Fire

Zwei liebende Frauen in Indien. Ein Ding der Unmöglichkeit. Diverse Verwicklungen, wer mit wem und so... Aber nur die Liebe zwischen den beiden Frauen ist die wahre.

Als frischgebackene Ehefrau kommt die hübsche Inderin Sita zur Familie ihres Ehemanns Jatin nach Neu Delhi. Sie wird wohlwollend von dem älteren Bruder Ashok und dessen Frau Radha aufgenommen. Auch die pflegebedürftige Mutter Biji und der Hausdiener Mundu scheinen den Neuzugang unter ihrem Dach zu akzeptieren. Sita fügt sich rasch in den von ehrwürdigen Traditionen bestimmten Alltag ein, doch erkennt sie bald, dass die Fassade einer intakten Großfamilie täuscht.

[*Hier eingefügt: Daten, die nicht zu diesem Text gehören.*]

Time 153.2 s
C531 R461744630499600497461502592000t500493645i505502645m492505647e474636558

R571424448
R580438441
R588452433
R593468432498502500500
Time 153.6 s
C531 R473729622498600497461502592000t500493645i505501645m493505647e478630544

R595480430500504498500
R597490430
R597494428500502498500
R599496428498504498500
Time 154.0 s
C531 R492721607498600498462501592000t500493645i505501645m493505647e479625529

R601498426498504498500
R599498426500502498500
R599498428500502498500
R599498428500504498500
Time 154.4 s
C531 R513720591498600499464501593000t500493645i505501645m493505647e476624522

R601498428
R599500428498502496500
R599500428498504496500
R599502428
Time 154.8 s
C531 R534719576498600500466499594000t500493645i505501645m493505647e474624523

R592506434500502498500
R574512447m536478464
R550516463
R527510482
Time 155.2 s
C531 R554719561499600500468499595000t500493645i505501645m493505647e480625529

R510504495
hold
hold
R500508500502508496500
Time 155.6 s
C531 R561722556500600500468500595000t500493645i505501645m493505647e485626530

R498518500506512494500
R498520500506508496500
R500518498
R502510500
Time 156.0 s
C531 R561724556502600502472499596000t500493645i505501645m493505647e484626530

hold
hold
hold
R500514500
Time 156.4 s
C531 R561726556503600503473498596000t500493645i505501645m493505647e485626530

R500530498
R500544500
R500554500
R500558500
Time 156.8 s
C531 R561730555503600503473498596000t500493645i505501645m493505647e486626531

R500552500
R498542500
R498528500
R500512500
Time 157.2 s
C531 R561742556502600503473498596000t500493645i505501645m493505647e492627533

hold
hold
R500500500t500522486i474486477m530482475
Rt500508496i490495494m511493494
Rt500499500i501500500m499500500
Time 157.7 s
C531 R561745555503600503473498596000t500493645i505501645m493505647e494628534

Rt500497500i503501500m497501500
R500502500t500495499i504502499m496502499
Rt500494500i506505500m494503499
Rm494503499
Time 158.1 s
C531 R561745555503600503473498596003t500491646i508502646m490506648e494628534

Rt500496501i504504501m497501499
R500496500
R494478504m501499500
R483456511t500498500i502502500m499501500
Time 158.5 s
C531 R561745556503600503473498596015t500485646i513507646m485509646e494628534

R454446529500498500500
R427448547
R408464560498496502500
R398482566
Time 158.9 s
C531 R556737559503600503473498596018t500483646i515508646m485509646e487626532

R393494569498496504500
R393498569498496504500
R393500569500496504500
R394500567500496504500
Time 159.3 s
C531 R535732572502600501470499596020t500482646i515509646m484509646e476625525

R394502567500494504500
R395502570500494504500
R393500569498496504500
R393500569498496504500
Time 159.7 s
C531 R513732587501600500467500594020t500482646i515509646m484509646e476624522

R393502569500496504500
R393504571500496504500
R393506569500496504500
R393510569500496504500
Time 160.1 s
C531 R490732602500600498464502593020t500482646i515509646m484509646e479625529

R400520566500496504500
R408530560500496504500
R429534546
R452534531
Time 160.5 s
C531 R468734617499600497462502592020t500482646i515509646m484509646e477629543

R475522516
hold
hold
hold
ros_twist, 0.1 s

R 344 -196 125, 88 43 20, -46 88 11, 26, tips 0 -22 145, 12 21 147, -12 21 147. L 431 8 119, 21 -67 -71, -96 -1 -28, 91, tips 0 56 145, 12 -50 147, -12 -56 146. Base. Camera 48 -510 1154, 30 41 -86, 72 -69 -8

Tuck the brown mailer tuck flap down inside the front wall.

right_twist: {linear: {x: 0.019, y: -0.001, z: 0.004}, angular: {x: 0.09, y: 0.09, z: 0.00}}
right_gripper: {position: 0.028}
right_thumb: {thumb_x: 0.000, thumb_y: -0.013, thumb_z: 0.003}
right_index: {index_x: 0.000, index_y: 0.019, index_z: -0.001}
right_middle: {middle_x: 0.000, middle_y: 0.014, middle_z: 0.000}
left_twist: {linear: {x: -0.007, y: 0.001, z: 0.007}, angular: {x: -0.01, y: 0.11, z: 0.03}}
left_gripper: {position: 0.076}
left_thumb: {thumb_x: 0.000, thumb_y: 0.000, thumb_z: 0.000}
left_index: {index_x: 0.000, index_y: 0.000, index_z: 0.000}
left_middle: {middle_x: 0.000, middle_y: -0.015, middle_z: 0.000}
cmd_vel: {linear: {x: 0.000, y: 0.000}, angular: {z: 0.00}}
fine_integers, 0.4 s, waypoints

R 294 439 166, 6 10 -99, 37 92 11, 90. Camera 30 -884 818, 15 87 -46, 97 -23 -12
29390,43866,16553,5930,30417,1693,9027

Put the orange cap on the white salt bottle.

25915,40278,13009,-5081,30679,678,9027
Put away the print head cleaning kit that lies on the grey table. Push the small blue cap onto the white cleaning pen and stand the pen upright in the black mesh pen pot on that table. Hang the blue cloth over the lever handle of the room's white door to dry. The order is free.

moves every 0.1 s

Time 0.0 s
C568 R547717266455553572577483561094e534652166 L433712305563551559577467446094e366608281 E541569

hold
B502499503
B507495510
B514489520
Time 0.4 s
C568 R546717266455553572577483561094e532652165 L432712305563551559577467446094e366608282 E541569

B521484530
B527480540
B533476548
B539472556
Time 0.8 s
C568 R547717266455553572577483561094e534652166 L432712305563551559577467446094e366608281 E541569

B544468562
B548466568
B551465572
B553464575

Ihr eigener Mann weigert sich, seine chinesische Geliebte aufzugeben; Radha und Ashok, seit 16 Jahren verheiratet und kinderlos geblieben, führen eine Ehe ohne jede Zärtlichkeit.

Die beiden gedemütigten Frauen kommen sich rasch näher, die selbstbewusste Sita, die sich mit der traditionellen Frauenrolle nicht abfinden will, bringt auch ihre stille Schwägerin zum Nachdenken. Radha erwacht aus ihrer Lethargie und Resignation. Aus einer tiefen Zuneigung und Freundschaft wird Liebe, aus der Liebe Leidenschaft, die der Familie nicht verborgen bleibt. Mundu verrät ihr Geheimnis Ashok, der mit fassungsloser Wut reagiert. Die Frauen wagen einen radikalen Neuanfang, der sie in eine ungewisse Zukunft führt.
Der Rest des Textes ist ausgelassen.